Gorontalo – Ketua Dewan Pimpinan Daerah (DPD) Pro Jurnalismedia Siber (PJS) Provinsi Gorontalo, Jhojo Rumampuk, mengungkap dugaan upaya pemberian sejumlah uang oleh Daffa Doda yang disebut berkaitan dengan pemberitaan mengenai peredaran minuman keras (miras) di SKY Biliard.
Menurut keterangan Jhojo, peristiwa tersebut bermula saat dirinya berada di sebuah warung kopi di belakang Universitas Negeri Gorontalo (UNG).
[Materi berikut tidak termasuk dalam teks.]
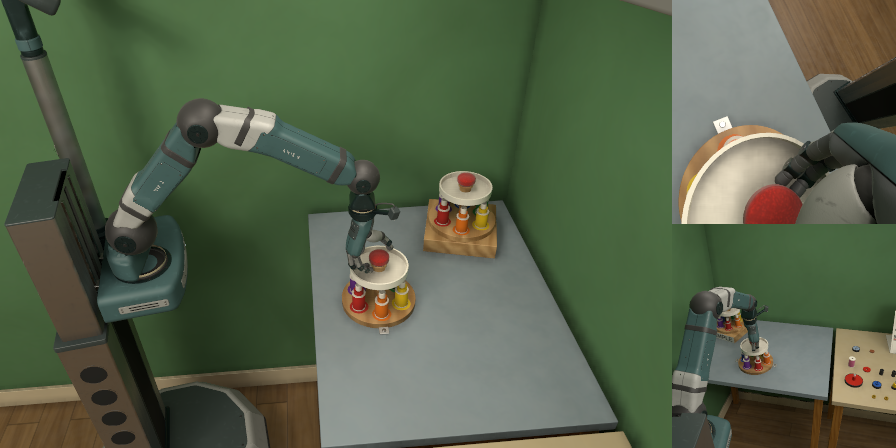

Ia mengaku dihubungi oleh seorang kenalan untuk bertemu.
“Saya ditelfon dan diajak untuk bertemu, saat masuk mobil, Mobilnya langsung diputar dan menuju ke Tana Teman dan dipaksa untuk bertemu dengan Daffa Doda. Dan bercerita. Setelah itu saya diantar kembali ke tempat sebelumnya,” ungkap Jhojo.
Namun, dalam pertemuan tersebut, Jhojo mengaku justru dipertemukan dengan Daffa Doda di salah satu warung kopi. Setelah pertemuan awal, Jhojo menyebut dirinya kembali didatangi dan diajak keluar. Saat itu, ia melihat Daffa Doda berada di luar lokasi menggunakan mobil berwarna hitam.
“Karena sementara bicara, saya didatangi kembali dan diajak ke jalan. Sampai dijalan ada Mobil Fortuner Hitam yang didalamnya ada Owner SKY Biliard, saat bicara sebentar, hand bag saya dirampas dan di isi amplop putih pemberian Daffa,” jelas Jhojo.
Dalam kesempatan tersebut, Jhojo mengklaim menerima sebuah amplop putih yang berisi sejumlah uang. Ia menilai tindakan itu sebagai dugaan upaya intervensi terhadap kerja jurnalistik.
Merasa profesinya dilecehkan, Jhojo kemudian meminta anggotanya untuk mengembalikan uang tersebut kepada pihak yang bersangkutan yang saat itu disebut berada di SKY Biliard.
“Saat itu juga, saya memerintahkan anggota saya untuk mengembalikan amplop tersebut kepada Daffa Doda,” tegas Jhojo.
Jhojo juga menilai peristiwa tersebut semakin menguatkan dugaan adanya aktivitas penjualan miras impor di tempat usaha tersebut sebagaimana yang selama ini diberitakan.
Ia berharap Pemerintah Kota (Pemkot) Gorontalo dapat mengambil sikap tegas terkait persoalan itu. Menurutnya, apabila terbukti melanggar aturan, maka penindakan hingga penutupan tempat usaha perlu dipertimbangkan demi melindungi generasi muda.
“Jangan hanya berdasarkan surat pernyataan, Pihak Pemerintah Kota terus membiarkan tempat usaha tersebut, maka apa yang yang menjadi cita-cita Walikota Adhan untuk menjadikan Kota Gorontalo yang religi akan sangat jauh dari penyampaiannya,” tukasnya.